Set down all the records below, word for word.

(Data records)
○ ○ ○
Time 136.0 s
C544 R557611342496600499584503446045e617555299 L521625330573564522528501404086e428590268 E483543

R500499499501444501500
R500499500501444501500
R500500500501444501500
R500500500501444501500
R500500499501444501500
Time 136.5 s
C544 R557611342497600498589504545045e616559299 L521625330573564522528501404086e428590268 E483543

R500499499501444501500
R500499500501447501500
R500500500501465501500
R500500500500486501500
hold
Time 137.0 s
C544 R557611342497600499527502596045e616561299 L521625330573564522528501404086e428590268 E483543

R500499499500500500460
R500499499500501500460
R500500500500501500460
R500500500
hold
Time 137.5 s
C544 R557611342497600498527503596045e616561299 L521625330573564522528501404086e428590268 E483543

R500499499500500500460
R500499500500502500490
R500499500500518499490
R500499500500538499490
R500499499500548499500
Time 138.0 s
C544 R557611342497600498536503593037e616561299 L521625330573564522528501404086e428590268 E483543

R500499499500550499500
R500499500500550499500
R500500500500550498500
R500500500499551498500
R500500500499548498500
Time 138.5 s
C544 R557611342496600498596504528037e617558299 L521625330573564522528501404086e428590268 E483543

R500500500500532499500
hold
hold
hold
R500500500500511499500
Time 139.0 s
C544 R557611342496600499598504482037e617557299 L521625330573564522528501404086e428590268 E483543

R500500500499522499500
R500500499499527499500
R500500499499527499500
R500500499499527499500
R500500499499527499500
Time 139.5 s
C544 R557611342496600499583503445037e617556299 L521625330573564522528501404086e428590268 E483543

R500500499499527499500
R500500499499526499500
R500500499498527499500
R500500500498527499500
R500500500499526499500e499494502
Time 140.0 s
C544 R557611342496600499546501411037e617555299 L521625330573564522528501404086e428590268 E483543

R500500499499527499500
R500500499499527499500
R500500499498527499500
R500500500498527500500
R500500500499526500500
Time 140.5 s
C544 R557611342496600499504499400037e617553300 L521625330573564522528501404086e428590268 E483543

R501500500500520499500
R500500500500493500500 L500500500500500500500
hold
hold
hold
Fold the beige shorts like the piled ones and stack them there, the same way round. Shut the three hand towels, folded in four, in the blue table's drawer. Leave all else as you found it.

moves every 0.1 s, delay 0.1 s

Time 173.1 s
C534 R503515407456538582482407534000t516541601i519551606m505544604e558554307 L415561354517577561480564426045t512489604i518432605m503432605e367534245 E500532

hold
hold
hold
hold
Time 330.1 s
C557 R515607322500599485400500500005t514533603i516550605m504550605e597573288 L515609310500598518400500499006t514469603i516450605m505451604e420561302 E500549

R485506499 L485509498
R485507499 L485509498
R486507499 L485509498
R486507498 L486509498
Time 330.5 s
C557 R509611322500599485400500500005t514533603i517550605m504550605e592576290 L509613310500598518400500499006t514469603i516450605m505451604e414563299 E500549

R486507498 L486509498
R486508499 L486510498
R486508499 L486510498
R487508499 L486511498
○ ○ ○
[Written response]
Time 136.0 s
C544 R557611342496600499584503446045e617555299 L521625330573564522528501404086e428590268 E483543

R500499499501444501500
R500499500501444501500
R500500500501444501500
R500500500501444501500
R500500499501444501500
Time 136.5 s
C544 R557611342497600498589504545045e616559299 L521625330573564522528501404086e428590268 E483543

R500499499501444501500
R500499500501447501500
R500500500501465501500
R500500500500486501500
hold
Time 137.0 s
C544 R557611342497600499527502596045e616561299 L521625330573564522528501404086e428590268 E483543

R500499499500500500460
R500499499500501500460
R500500500500501500460
R500500500
hold
Time 137.5 s
C544 R557611342497600498527503596045e616561299 L521625330573564522528501404086e428590268 E483543

R500499499500500500460
R500499500500502500490
R500499500500518499490
R500499500500538499490
R500499499500548499500
Time 138.0 s
C544 R557611342497600498536503593037e616561299 L521625330573564522528501404086e428590268 E483543

R500499499500550499500
R500499500500550499500
R500500500500550498500
R500500500499551498500
R500500500499548498500
Time 138.5 s
C544 R557611342496600498596504528037e617558299 L521625330573564522528501404086e428590268 E483543

R500500500500532499500
hold
hold
hold
R500500500500511499500
Time 139.0 s
C544 R557611342496600499598504482037e617557299 L521625330573564522528501404086e428590268 E483543

R500500500499522499500
R500500499499527499500
R500500499499527499500
R500500499499527499500
R500500499499527499500
Time 139.5 s
C544 R557611342496600499583503445037e617556299 L521625330573564522528501404086e428590268 E483543

R500500499499527499500
R500500499499526499500
R500500499498527499500
R500500500498527499500
R500500500499526499500e499494502
Time 140.0 s
C544 R557611342496600499546501411037e617555299 L521625330573564522528501404086e428590268 E483543

R500500499499527499500
R500500499499527499500
R500500499498527499500
R500500500498527500500
R500500500499526500500
Time 140.5 s
C544 R557611342496600499504499400037e617553300 L521625330573564522528501404086e428590268 E483543

R501500500500520499500
R500500500500493500500 L500500500500500500500
hold
hold
hold
Fold the beige shorts like the piled ones and stack them there, the same way round. Shut the three hand towels, folded in four, in the blue table's drawer. Leave all else as you found it.

moves every 0.1 s, delay 0.1 s

Time 173.1 s
C534 R503515407456538582482407534000t516541601i519551606m505544604e558554307 L415561354517577561480564426045t512489604i518432605m503432605e367534245 E500532

hold
hold
hold
hold
Time 330.1 s
C557 R515607322500599485400500500005t514533603i516550605m504550605e597573288 L515609310500598518400500499006t514469603i516450605m505451604e420561302 E500549

R485506499 L485509498
R485507499 L485509498
R486507499 L485509498
R486507498 L486509498
Time 330.5 s
C557 R509611322500599485400500500005t514533603i517550605m504550605e592576290 L509613310500598518400500499006t514469603i516450605m505451604e414563299 E500549

R486507498 L486509498
R486508499 L486510498
R486508499 L486510498
R487508499 L486511498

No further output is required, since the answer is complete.